|
Форма выпуска, состав и упаковка
Порошок для приготовления раствора для инъекций белого или белого с желтоватым оттенком цвета.
| 1 фл. | | ампициллин (в форме натриевой соли) | 500 мг | | сульбактам натрия | 250 мг |
Флаконы объемом 10 мл (1) - пачки картонные.
Флаконы объемом 10 мл (50) - пачки картонные.
Порошок для приготовления раствора для инъекций белого или белого с желтоватым оттенком цвета.
| 1 фл. | | ампициллин (в форме натриевой соли) | 1 г | | сульбактам натрия | 500 мг |
Флаконы объемом 10 и 20 мл (1) - пачки картонные.
Флаконы объемом 10 и 20 мл (50) - пачки картонные.
Регистрационный №:
порошок д/пригот. р-ра д/инъекц. 500 мг+250 мг, 1 г+500 мг: фл. 1 и 50 шт. - 2000/114/9 03.04.00
Фармакологическое действие
Комбинированный антибактериальный препарат.

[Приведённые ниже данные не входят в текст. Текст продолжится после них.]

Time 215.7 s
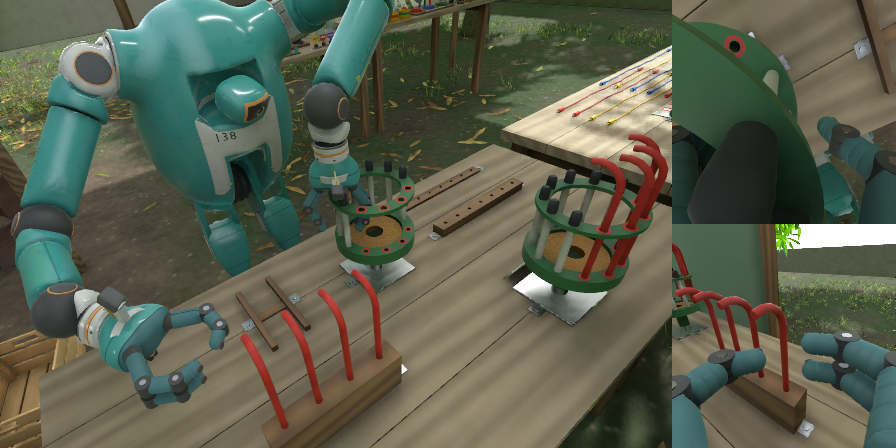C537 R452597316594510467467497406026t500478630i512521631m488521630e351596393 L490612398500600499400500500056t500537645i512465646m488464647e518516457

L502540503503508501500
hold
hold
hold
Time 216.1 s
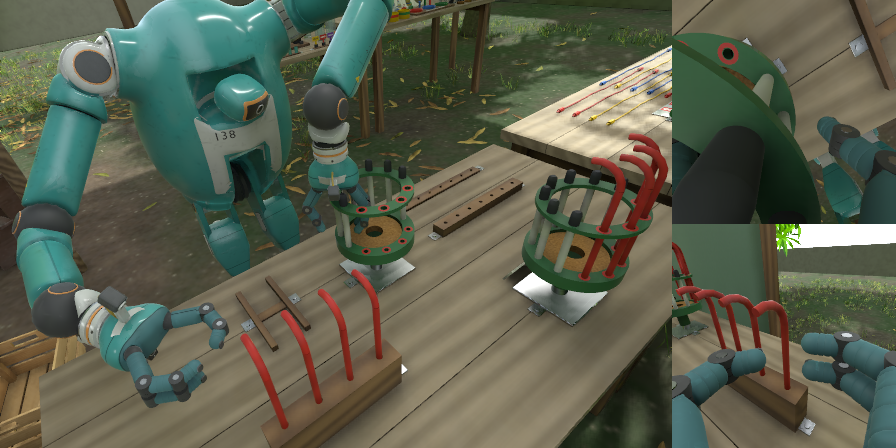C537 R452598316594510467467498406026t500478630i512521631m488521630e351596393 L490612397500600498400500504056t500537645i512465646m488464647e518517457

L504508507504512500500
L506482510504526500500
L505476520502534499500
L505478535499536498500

Ампициллин – антибиотик группы полусинтетических пенициллинов. Действует бактерицидно, подавляя синтез клеточных стенок бактерий. Разрушается под действием бета-лактамаз, кислотоустойчив. Активен в отношении грамположительных бактерий: Staphylococcus spp., Streptococcus spp.; грамотрицательных бактерий: Haemophilus influenzae, Haemophilus parainfluenzae, Neisseria meningitidis, Neisseria gonorrhoeae, Escherichia coli, Klebsiella spp.; анаэробных бактерий: Clostridium spp., Peptococcus spp., Peptostreptococcus spp., Bacteroides spp. (в т.ч. Bacteroides fragilis).

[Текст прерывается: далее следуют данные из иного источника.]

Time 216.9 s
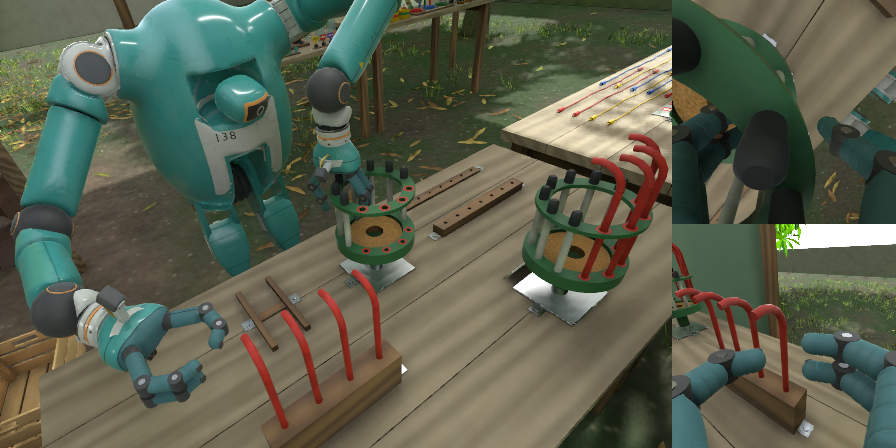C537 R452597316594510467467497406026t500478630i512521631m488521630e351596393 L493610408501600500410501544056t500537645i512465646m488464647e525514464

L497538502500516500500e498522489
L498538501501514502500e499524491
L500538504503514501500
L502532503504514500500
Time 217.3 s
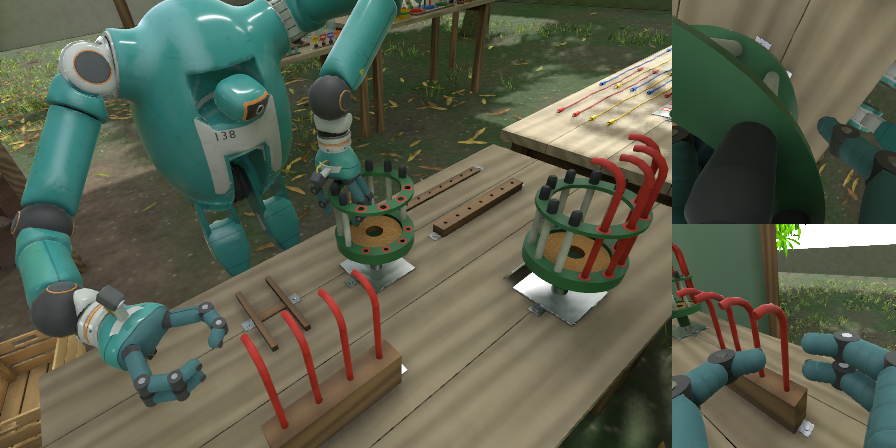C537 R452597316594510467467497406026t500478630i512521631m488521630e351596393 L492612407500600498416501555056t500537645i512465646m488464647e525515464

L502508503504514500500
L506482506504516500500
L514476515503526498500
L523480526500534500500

Cульбактам ингибирует бета-лактамазы бактерий, благодаря чему ампициллин оказывает действие на штаммы, продуцирующие эти ферменты.
Фармакокинетика
Всасывание и распределение
После парентерального введения терапевтические концентрации ампициллина и сульбактама в крови сохраняются в течение 6-8 ч. Хорошо проникают в ткани и биологические жидкости организма, проходят через плацентарный барьер. При воспаленных менингеальных оболочках обнаруживаются в спинномозговой жидкости. Концентрация активных веществ в перитонеальной и плевральной жидкостях соответствует таковой в крови.
Выведение
T1/2 ампициллина и сульбактама составляет примерно 1 ч, выводятся преимущественно с мочой (75-80%) и частично с желчью.
Показания
– сепсис;
– септический эндокардит;
– менингит;
– острые и хронические инфекции органов дыхания (пневмония, абсцесс легкого, бронхит);
– острые и хронические инфекции ЛОР-органов (отит, синусит);
– острые и хронические инфекции мочевыводящих путей (пиелонефрит, пиелит, цистит);
– острые и хронические инфекции желчевыводящих путей (холецистит, холангит);
– острые и хронические инфекции костей и суставов;
– инфекции кожи и мягких тканей;
– гинекологические инфекции.
Режим дозирования
Сультасин вводят в/м, в/в (струйно или капельно).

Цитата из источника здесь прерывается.